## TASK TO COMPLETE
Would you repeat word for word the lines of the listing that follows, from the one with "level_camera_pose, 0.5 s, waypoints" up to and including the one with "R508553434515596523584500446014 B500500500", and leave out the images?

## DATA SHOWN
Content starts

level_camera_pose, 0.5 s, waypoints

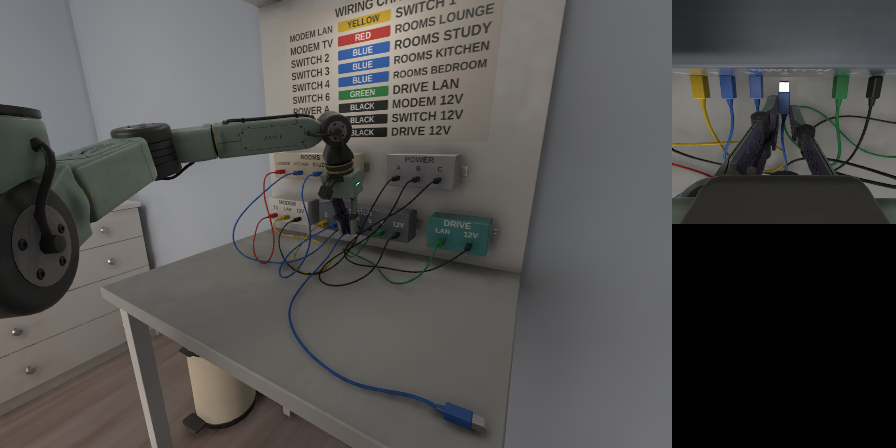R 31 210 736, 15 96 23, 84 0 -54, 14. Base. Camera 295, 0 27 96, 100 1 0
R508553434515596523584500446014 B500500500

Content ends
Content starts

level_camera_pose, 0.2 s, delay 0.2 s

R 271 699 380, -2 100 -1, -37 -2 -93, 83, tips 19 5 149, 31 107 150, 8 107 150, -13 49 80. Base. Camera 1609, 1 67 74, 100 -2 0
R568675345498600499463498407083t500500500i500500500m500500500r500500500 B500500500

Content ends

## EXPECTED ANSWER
level_camera_pose, 0.5 s, waypoints

R 31 210 736, 15 96 23, 84 0 -54, 14. Base. Camera 295, 0 27 96, 100 1 0
R508553434515596523584500446014 B500500500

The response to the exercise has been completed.